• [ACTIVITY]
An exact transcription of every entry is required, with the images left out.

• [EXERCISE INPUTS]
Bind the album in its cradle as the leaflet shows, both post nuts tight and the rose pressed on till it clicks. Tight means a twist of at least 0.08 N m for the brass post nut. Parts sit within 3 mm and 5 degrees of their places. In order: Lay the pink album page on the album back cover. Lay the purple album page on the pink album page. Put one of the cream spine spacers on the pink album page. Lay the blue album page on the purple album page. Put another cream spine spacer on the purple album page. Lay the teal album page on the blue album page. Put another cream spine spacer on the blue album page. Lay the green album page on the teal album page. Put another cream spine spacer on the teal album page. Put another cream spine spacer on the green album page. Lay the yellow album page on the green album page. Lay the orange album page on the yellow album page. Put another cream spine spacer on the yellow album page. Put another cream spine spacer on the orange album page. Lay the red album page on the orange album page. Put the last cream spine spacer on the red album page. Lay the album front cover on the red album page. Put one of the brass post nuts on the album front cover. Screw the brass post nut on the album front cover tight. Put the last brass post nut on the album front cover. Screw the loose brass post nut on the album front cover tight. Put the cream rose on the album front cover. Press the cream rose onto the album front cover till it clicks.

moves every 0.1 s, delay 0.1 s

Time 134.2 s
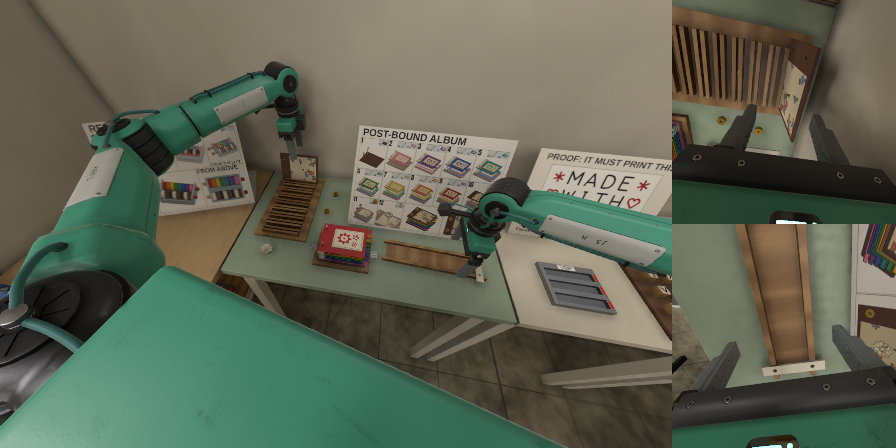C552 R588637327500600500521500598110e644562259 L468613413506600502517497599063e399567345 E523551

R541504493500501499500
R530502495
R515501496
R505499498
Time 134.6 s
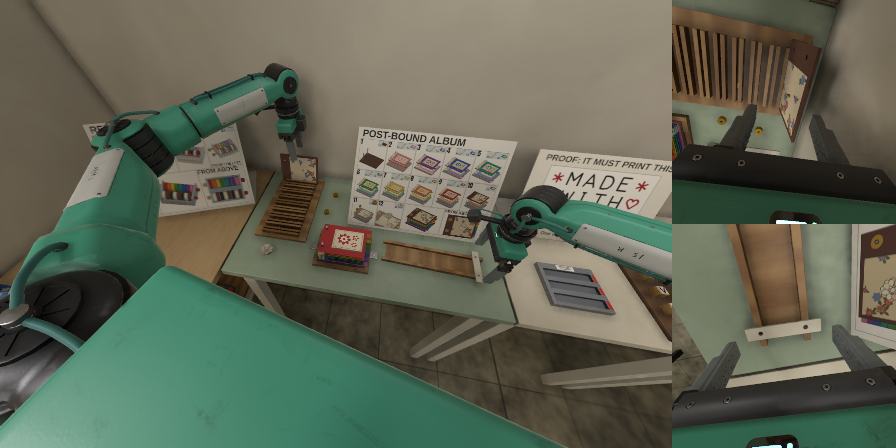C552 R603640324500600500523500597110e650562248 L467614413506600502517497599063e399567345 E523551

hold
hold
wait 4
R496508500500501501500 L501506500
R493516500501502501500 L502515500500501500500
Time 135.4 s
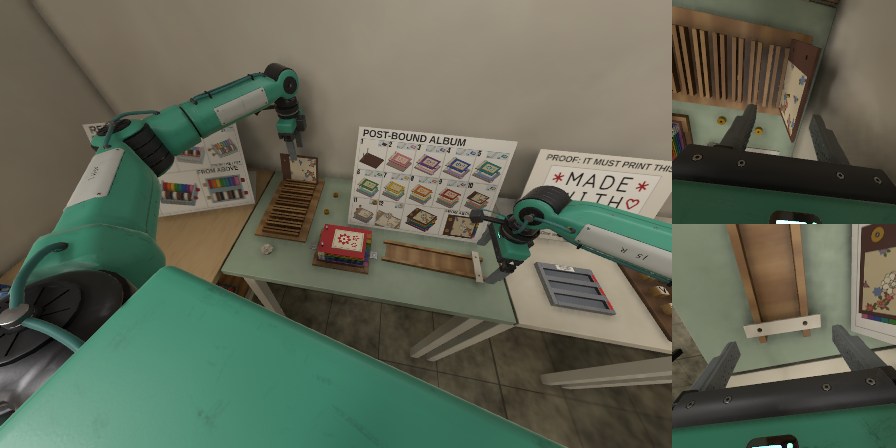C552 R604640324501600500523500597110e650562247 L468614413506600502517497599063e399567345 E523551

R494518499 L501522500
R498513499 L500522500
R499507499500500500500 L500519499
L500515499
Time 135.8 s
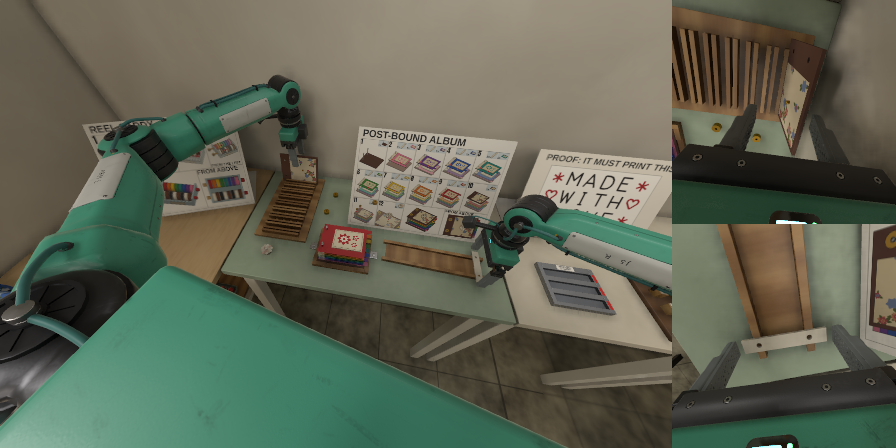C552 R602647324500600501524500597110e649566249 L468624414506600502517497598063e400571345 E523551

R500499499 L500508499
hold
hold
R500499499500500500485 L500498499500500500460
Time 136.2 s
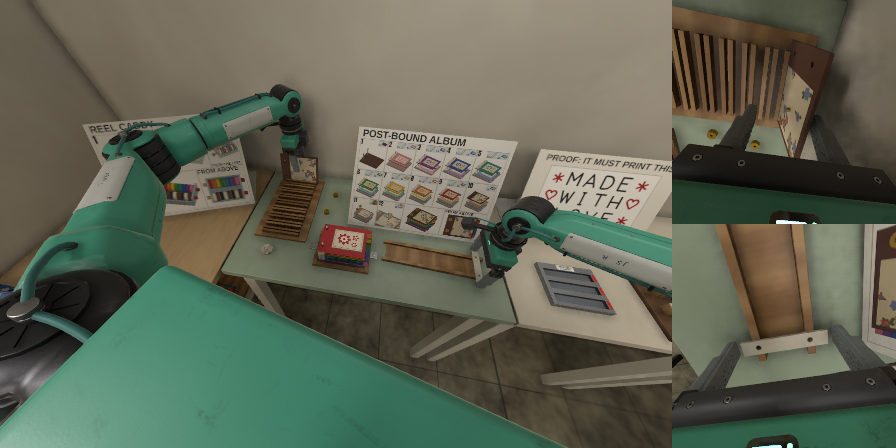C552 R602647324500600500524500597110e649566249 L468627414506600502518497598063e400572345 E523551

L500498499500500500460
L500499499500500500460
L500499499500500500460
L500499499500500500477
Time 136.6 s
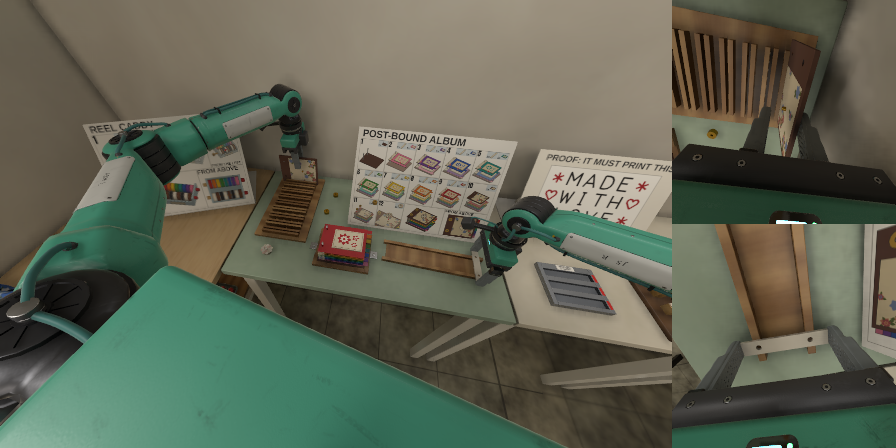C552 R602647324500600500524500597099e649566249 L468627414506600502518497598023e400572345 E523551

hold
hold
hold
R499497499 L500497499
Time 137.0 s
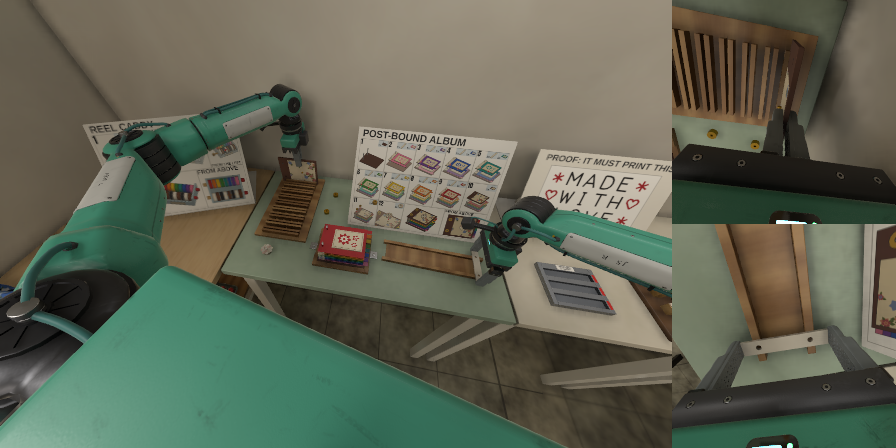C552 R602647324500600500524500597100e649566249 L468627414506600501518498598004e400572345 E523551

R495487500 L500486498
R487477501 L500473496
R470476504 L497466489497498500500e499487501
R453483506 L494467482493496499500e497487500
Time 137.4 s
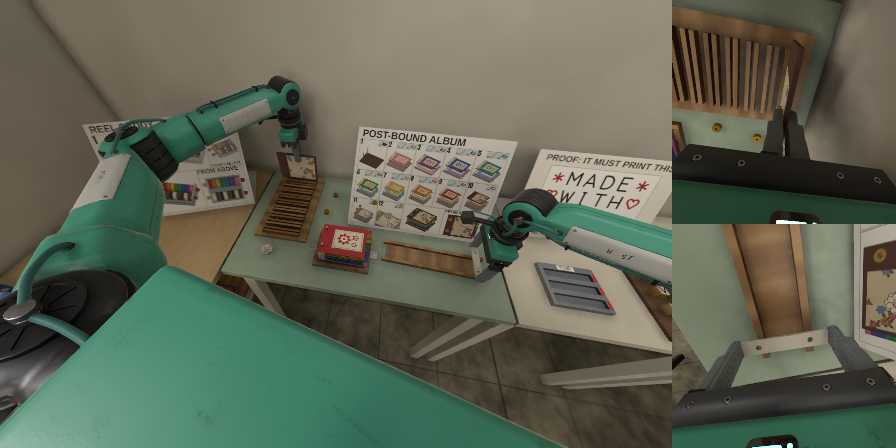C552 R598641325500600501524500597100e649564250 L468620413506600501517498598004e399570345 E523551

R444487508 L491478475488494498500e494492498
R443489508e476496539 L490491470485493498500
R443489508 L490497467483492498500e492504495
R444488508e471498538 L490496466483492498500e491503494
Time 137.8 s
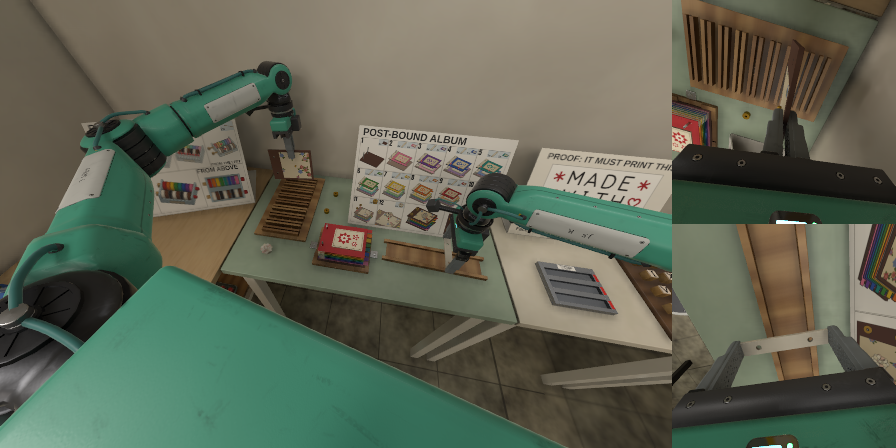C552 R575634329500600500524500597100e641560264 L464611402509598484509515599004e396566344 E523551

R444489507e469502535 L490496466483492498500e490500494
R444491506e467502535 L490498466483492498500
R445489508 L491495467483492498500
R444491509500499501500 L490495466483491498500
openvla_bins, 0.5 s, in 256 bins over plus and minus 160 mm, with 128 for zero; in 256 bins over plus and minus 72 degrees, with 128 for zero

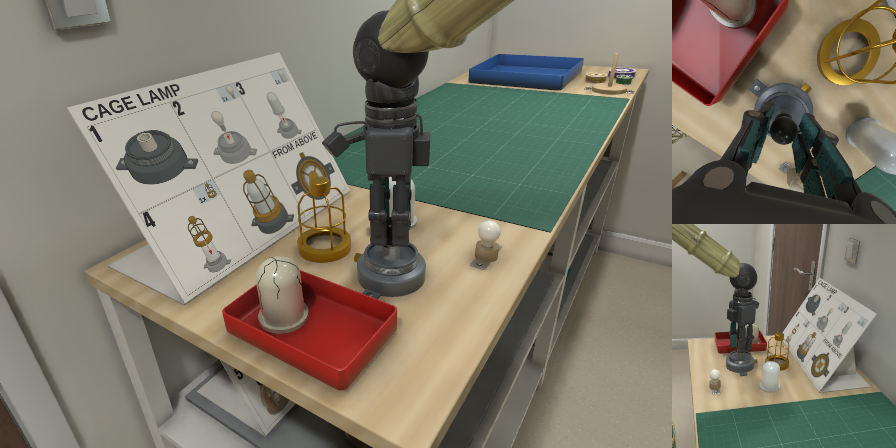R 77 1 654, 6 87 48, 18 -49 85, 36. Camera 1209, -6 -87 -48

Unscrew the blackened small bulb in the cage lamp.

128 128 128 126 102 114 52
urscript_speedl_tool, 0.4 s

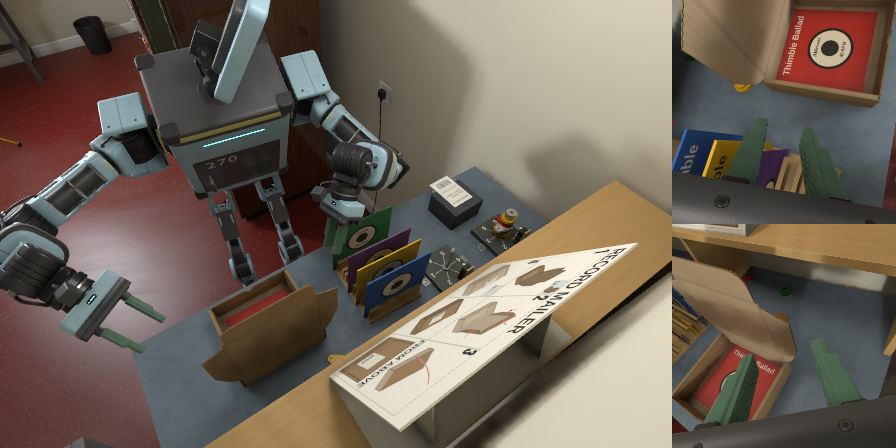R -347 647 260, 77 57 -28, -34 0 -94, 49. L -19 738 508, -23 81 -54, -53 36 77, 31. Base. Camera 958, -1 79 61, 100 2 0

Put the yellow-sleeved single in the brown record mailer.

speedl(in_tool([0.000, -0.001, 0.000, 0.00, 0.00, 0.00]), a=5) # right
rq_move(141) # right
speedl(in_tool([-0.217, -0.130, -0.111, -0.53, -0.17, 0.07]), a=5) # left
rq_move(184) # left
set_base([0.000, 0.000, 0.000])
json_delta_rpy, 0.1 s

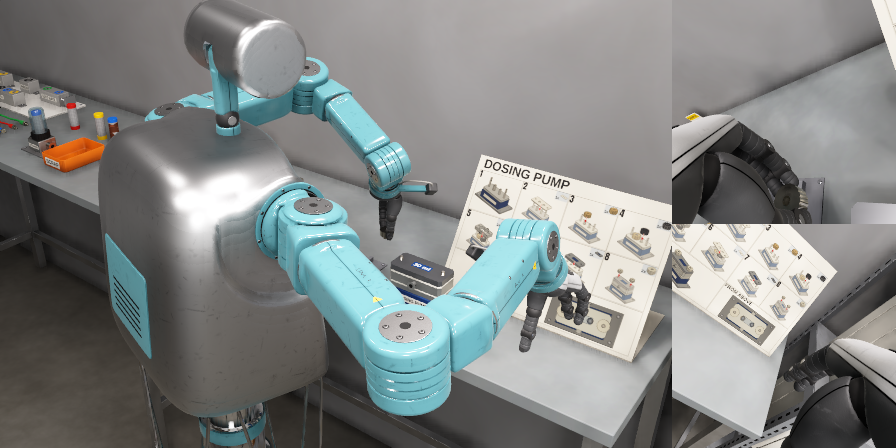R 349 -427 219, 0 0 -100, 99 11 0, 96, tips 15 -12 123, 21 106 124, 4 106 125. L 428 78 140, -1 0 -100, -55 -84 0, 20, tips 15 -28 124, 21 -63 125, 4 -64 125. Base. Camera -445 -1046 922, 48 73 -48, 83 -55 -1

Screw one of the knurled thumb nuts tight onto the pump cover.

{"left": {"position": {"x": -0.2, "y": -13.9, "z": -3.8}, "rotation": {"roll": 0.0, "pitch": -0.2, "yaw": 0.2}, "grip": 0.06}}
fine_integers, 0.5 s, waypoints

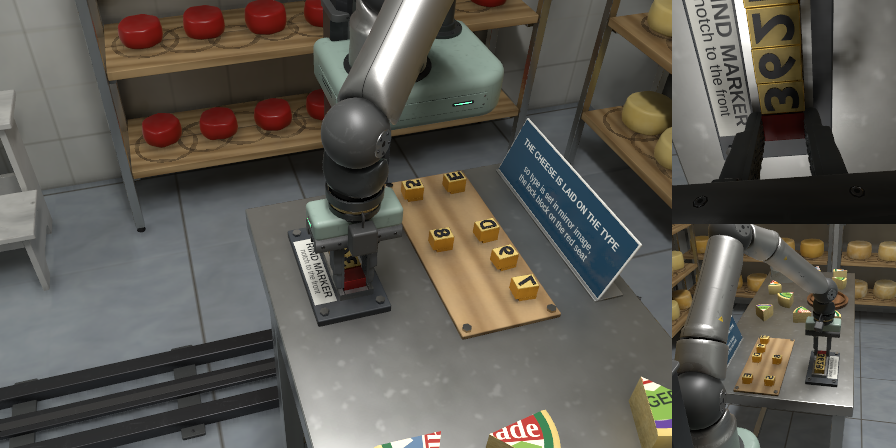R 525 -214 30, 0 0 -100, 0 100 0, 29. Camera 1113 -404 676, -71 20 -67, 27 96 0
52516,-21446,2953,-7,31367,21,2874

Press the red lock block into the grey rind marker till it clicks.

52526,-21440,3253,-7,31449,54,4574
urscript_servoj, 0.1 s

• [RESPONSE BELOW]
Bind the album in its cradle as the leaflet shows, both post nuts tight and the rose pressed on till it clicks. Tight means a twist of at least 0.08 N m for the brass post nut. Parts sit within 3 mm and 5 degrees of their places. In order: Lay the pink album page on the album back cover. Lay the purple album page on the pink album page. Put one of the cream spine spacers on the pink album page. Lay the blue album page on the purple album page. Put another cream spine spacer on the purple album page. Lay the teal album page on the blue album page. Put another cream spine spacer on the blue album page. Lay the green album page on the teal album page. Put another cream spine spacer on the teal album page. Put another cream spine spacer on the green album page. Lay the yellow album page on the green album page. Lay the orange album page on the yellow album page. Put another cream spine spacer on the yellow album page. Put another cream spine spacer on the orange album page. Lay the red album page on the orange album page. Put the last cream spine spacer on the red album page. Lay the album front cover on the red album page. Put one of the brass post nuts on the album front cover. Screw the brass post nut on the album front cover tight. Put the last brass post nut on the album front cover. Screw the loose brass post nut on the album front cover tight. Put the cream rose on the album front cover. Press the cream rose onto the album front cover till it clicks.

moves every 0.1 s, delay 0.1 s

Time 134.2 s
C552 R588637327500600500521500598110e644562259 L468613413506600502517497599063e399567345 E523551

R541504493500501499500
R530502495
R515501496
R505499498
Time 134.6 s
C552 R603640324500600500523500597110e650562248 L467614413506600502517497599063e399567345 E523551

hold
hold
wait 4
R496508500500501501500 L501506500
R493516500501502501500 L502515500500501500500
Time 135.4 s
C552 R604640324501600500523500597110e650562247 L468614413506600502517497599063e399567345 E523551

R494518499 L501522500
R498513499 L500522500
R499507499500500500500 L500519499
L500515499
Time 135.8 s
C552 R602647324500600501524500597110e649566249 L468624414506600502517497598063e400571345 E523551

R500499499 L500508499
hold
hold
R500499499500500500485 L500498499500500500460
Time 136.2 s
C552 R602647324500600500524500597110e649566249 L468627414506600502518497598063e400572345 E523551

L500498499500500500460
L500499499500500500460
L500499499500500500460
L500499499500500500477
Time 136.6 s
C552 R602647324500600500524500597099e649566249 L468627414506600502518497598023e400572345 E523551

hold
hold
hold
R499497499 L500497499
Time 137.0 s
C552 R602647324500600500524500597100e649566249 L468627414506600501518498598004e400572345 E523551

R495487500 L500486498
R487477501 L500473496
R470476504 L497466489497498500500e499487501
R453483506 L494467482493496499500e497487500
Time 137.4 s
C552 R598641325500600501524500597100e649564250 L468620413506600501517498598004e399570345 E523551

R444487508 L491478475488494498500e494492498
R443489508e476496539 L490491470485493498500
R443489508 L490497467483492498500e492504495
R444488508e471498538 L490496466483492498500e491503494
Time 137.8 s
C552 R575634329500600500524500597100e641560264 L464611402509598484509515599004e396566344 E523551

R444489507e469502535 L490496466483492498500e490500494
R444491506e467502535 L490498466483492498500
R445489508 L491495467483492498500
R444491509500499501500 L490495466483491498500
openvla_bins, 0.5 s, in 256 bins over plus and minus 160 mm, with 128 for zero; in 256 bins over plus and minus 72 degrees, with 128 for zero

R 77 1 654, 6 87 48, 18 -49 85, 36. Camera 1209, -6 -87 -48

Unscrew the blackened small bulb in the cage lamp.

128 128 128 126 102 114 52
urscript_speedl_tool, 0.4 s

R -347 647 260, 77 57 -28, -34 0 -94, 49. L -19 738 508, -23 81 -54, -53 36 77, 31. Base. Camera 958, -1 79 61, 100 2 0

Put the yellow-sleeved single in the brown record mailer.

speedl(in_tool([0.000, -0.001, 0.000, 0.00, 0.00, 0.00]), a=5) # right
rq_move(141) # right
speedl(in_tool([-0.217, -0.130, -0.111, -0.53, -0.17, 0.07]), a=5) # left
rq_move(184) # left
set_base([0.000, 0.000, 0.000])
json_delta_rpy, 0.1 s

R 349 -427 219, 0 0 -100, 99 11 0, 96, tips 15 -12 123, 21 106 124, 4 106 125. L 428 78 140, -1 0 -100, -55 -84 0, 20, tips 15 -28 124, 21 -63 125, 4 -64 125. Base. Camera -445 -1046 922, 48 73 -48, 83 -55 -1

Screw one of the knurled thumb nuts tight onto the pump cover.

{"left": {"position": {"x": -0.2, "y": -13.9, "z": -3.8}, "rotation": {"roll": 0.0, "pitch": -0.2, "yaw": 0.2}, "grip": 0.06}}
fine_integers, 0.5 s, waypoints

R 525 -214 30, 0 0 -100, 0 100 0, 29. Camera 1113 -404 676, -71 20 -67, 27 96 0
52516,-21446,2953,-7,31367,21,2874

Press the red lock block into the grey rind marker till it clicks.

52526,-21440,3253,-7,31449,54,4574
urscript_servoj, 0.1 s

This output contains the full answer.